ExLlamaV2: The Fastest Library to Run LLMs

Author:Murphy | View: 23047 | Time: 2025-03-23 12:00:06

Quantizing Large Language Models (LLMs) is the most popular approach to reduce the size of these models and speed up inference. Among these techniques, GPTQ delivers amazing performance on GPUs. Compared to unquantized models, this method uses almost 3 times less VRAM while providing a similar level of accuracy and faster generation. It became so popular that it has recently been directly integrated into the transformers library.

ExLlamaV2 is a library designed to squeeze even more performance out of GPTQ. Thanks to new kernels, it's optimized for (blazingly) fast inference. It also introduces a new quantization format, EXL2, which brings a lot of flexibility to how weights are stored.

In this article, we will see how to quantize base models in the EXL2 format and how to run them. As usual, the code is available on GitHub and Google Colab.

⚡ Quantize EXL2 models

To start our exploration, we need to install the ExLlamaV2 library. In this case, we want to be able to use some scripts contained in the repo, which is why we will install it from source as follows:

git clone https://github.com/turboderp/exllamav2
pip install exllamav2

Now that ExLlamaV2 is installed, we need to download the model we want to quantize in this format. Let's use the excellent zephyr-7B-beta, a Mistral-7B model fine-tuned using Direct Preference Optimization (DPO). It claims to outperform Llama-2 70b chat on the MT bench, which is an impressive result for a model that is ten times smaller. You can try out the base Zephyr model using this space.

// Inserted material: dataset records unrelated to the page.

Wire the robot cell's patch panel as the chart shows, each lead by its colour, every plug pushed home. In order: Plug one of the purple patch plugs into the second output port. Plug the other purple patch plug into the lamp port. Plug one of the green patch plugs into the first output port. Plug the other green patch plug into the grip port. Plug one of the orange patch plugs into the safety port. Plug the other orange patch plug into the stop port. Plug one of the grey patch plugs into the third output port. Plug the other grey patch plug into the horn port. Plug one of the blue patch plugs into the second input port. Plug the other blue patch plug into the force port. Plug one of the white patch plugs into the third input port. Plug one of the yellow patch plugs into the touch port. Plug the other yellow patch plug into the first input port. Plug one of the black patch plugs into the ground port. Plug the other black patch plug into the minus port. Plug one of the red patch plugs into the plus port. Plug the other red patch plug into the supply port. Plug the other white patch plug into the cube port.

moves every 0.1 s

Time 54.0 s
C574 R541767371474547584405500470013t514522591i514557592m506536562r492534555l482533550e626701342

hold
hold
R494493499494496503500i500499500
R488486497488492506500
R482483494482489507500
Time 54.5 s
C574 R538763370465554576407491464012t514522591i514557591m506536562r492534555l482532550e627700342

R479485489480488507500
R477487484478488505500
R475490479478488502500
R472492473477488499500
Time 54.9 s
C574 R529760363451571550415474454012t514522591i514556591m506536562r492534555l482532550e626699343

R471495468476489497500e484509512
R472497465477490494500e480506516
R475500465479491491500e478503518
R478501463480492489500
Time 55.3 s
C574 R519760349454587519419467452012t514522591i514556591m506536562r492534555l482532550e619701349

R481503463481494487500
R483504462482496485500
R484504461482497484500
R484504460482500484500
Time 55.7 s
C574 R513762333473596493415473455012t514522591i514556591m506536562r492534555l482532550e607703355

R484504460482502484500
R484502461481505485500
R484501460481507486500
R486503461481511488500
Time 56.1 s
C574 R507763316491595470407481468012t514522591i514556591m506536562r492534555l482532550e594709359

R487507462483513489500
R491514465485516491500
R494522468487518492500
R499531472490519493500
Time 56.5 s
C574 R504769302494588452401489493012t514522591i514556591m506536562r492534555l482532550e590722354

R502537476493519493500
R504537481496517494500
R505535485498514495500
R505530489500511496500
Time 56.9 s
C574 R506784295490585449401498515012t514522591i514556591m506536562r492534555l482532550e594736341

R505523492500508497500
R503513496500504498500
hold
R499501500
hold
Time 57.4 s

We download zephyr-7B-beta using the following command (this can take a while since the model is about 15 GB):

git lfs install
git clone https://huggingface.co/HuggingFaceH4/zephyr-7b-beta

GPTQ also requires a calibration dataset, which is used to measure the impact of the Quantization process by comparing the outputs of the base model and its quantized version. We will use the wikitext dataset and directly download the test file as follows:

wget https://huggingface.co/datasets/wikitext/resolve/9a9e482b5987f9d25b3a9b2883fc6cc9fd8071b3/wikitext-103-v1/wikitext-test.parquet

Once it's done, we can leverage the [convert.py](https://github.com/turboderp/exllamav2/blob/master/convert.py) script provided by the ExLlamaV2 library. We're mostly concerned with four arguments:

-i: Path of the base model to convert in HF format (FP16).
-o: Path of the working directory with temporary files and final output.
-c: Path of the calibration dataset (in Parquet format).
-b: Target average number of bits per weight (bpw). For example, 4.0 bpw will give store weights in 4-bit precision.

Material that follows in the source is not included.